Based on an analysis of several large XML projects, this article examines how to make effective and efficient use of DOM in Java. The DOM offers a flexible and powerful means for creating, processing, and manipulating XML documents, but it can be awkward to use and can lead to brittle and buggy code. Author Parand Tony Daruger provides a set of Java usage patterns and a library of functions to make DOM robust and easy to use.

This article was updated with a correction to Figure 1: DOM Representation of an XML Document.

The Document Object Model (DOM), is a recognized W3C standard for platform- and language-neutral dynamic access and update of the content, structure, and style of XML documents. It defines a standard set of interfaces for representing documents, as well as a standard set of methods for accessing and manipulating them. The DOM enjoys significant support and popularity, and it is implemented in a wide variety of languages, including Java, Perl, C, C++, VB, Tcl, and Python.
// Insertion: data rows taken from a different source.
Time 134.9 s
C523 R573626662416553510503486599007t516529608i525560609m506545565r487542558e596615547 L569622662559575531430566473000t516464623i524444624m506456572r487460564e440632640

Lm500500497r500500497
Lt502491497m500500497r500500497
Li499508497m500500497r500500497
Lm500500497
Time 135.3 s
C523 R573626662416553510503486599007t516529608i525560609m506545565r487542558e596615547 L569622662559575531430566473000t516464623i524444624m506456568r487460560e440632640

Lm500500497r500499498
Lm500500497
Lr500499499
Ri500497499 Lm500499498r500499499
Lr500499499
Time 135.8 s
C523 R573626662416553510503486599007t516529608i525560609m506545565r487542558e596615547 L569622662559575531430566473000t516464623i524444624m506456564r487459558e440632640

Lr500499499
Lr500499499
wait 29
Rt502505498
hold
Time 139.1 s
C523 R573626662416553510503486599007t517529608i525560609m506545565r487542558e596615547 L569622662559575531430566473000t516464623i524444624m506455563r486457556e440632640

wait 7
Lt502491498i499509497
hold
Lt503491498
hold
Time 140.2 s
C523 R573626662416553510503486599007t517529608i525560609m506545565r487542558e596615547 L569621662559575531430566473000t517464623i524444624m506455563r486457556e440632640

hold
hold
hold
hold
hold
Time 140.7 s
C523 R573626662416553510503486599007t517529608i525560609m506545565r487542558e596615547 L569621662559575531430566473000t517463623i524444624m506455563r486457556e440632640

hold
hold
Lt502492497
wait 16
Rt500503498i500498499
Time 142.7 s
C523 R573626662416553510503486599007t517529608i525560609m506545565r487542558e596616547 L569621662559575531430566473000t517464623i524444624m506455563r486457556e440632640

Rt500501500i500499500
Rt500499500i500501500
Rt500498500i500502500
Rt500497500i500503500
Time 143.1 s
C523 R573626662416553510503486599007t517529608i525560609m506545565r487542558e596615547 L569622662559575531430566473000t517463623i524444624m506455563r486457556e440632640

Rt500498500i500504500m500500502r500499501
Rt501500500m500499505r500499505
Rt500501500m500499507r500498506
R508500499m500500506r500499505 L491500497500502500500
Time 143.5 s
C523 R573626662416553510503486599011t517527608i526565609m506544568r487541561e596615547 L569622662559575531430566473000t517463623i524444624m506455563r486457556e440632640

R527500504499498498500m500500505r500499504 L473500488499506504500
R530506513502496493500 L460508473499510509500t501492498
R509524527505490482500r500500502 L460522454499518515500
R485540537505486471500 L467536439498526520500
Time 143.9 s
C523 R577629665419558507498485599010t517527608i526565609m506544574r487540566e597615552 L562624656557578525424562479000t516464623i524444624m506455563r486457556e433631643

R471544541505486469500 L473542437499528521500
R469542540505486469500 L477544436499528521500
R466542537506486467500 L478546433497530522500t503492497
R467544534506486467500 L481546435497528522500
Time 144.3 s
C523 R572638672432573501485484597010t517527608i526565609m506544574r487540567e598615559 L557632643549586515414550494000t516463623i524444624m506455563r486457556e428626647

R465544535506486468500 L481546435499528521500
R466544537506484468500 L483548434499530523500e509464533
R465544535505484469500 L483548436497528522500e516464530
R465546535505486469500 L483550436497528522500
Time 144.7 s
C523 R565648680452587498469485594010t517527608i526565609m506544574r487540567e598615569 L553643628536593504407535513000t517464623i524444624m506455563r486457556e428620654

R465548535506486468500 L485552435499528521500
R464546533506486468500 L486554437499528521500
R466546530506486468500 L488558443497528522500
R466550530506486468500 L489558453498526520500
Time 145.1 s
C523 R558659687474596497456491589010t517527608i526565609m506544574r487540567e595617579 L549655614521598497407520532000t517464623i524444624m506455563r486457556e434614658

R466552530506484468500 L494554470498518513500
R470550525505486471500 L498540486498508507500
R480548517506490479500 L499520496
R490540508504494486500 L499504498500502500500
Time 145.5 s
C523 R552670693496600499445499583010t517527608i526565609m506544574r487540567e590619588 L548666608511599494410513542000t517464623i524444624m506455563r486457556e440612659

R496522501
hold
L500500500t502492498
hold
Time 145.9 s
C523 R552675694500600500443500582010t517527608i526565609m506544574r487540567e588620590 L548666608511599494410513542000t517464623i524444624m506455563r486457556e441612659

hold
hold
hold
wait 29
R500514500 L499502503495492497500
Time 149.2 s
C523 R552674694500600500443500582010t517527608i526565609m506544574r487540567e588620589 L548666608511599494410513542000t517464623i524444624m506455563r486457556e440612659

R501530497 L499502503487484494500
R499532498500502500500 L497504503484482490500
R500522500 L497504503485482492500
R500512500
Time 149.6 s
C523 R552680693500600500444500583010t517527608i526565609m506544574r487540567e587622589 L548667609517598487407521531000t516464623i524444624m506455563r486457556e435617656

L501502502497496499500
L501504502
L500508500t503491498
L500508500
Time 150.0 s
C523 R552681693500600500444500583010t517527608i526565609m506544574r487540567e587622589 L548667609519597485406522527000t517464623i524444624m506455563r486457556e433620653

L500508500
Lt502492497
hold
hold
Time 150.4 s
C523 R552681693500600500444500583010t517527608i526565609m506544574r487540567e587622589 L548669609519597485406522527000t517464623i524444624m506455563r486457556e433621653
As I'll demonstrate in this article, DOM is an excellent choice for XML handling when stream-based models (such as SAX) are not sufficient. Unfortunately, several aspects of the specification, such as its language-neutral interface and its use of the "everything-is-a-node" abstraction, make it difficult to use and prone to generating brittle code. This was particularly evident in a recent review of several large DOM projects that were created by a variety of developers over the past year. The common problems, and their remedies, are discussed below.

The Document Object Model

The DOM specification is designed to be usable with any programming language. Therefore, it attempts to use a common, core set of features that are available in all languages. The DOM specification also attempts to remain neutral in its interface definitions. This allows Java programmers to apply their DOM knowledge when working with Visual Basic or Perl, and vice versa.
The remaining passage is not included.